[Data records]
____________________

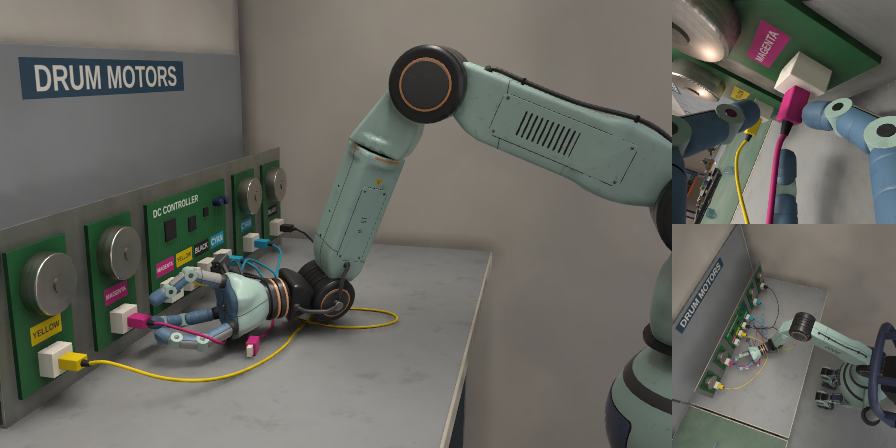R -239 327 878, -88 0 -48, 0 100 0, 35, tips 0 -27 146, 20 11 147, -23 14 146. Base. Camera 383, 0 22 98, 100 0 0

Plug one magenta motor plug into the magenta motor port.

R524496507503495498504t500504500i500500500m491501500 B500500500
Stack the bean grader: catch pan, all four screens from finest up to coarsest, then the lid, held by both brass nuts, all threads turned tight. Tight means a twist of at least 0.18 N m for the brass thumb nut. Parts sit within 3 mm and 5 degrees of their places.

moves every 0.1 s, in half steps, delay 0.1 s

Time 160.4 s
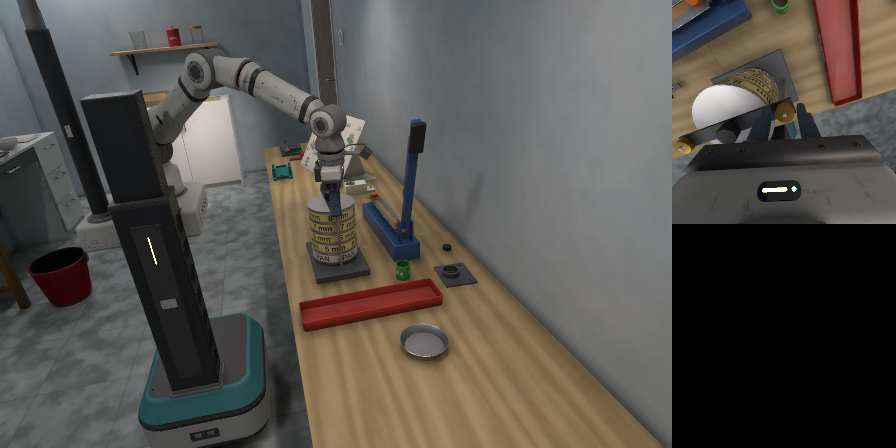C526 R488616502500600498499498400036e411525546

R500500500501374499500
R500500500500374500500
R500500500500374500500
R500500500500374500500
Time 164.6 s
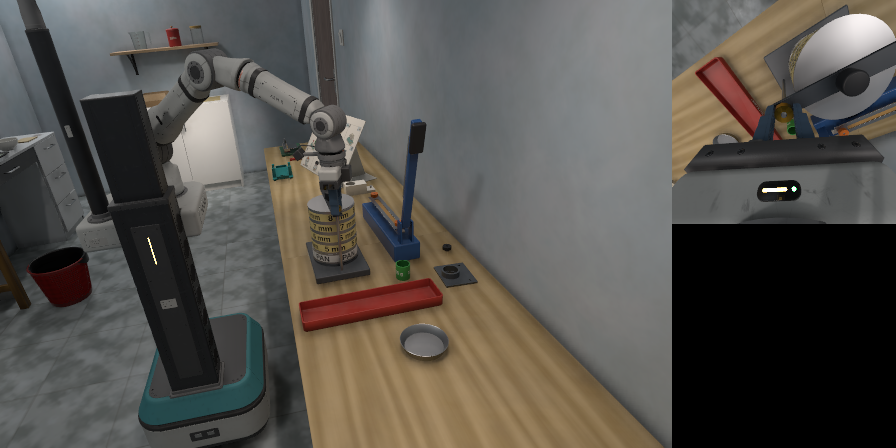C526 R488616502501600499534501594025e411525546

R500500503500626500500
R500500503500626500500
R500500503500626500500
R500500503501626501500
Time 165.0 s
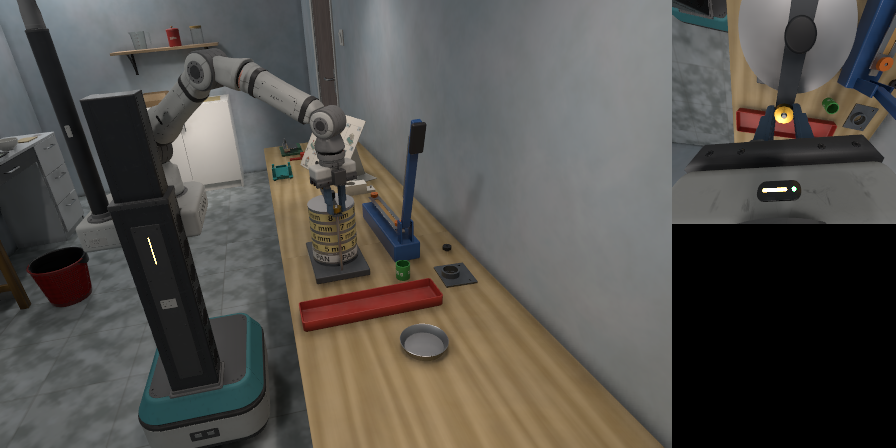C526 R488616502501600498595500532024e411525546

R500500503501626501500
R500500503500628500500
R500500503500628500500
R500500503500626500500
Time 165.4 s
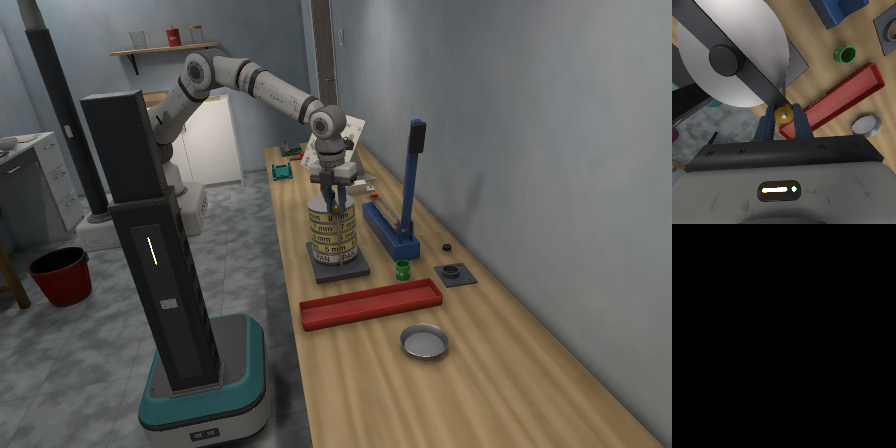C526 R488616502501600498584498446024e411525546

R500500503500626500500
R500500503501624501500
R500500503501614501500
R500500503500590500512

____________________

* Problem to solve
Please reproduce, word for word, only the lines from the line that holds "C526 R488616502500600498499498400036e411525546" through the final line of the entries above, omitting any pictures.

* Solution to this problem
C526 R488616502500600498499498400036e411525546

R500500500501374499500
R500500500500374500500
R500500500500374500500
R500500500500374500500
Time 164.6 s
C526 R488616502501600499534501594025e411525546

R500500503500626500500
R500500503500626500500
R500500503500626500500
R500500503501626501500
Time 165.0 s
C526 R488616502501600498595500532024e411525546

R500500503501626501500
R500500503500628500500
R500500503500628500500
R500500503500626500500
Time 165.4 s
C526 R488616502501600498584498446024e411525546

R500500503500626500500
R500500503501624501500
R500500503501614501500
R500500503500590500512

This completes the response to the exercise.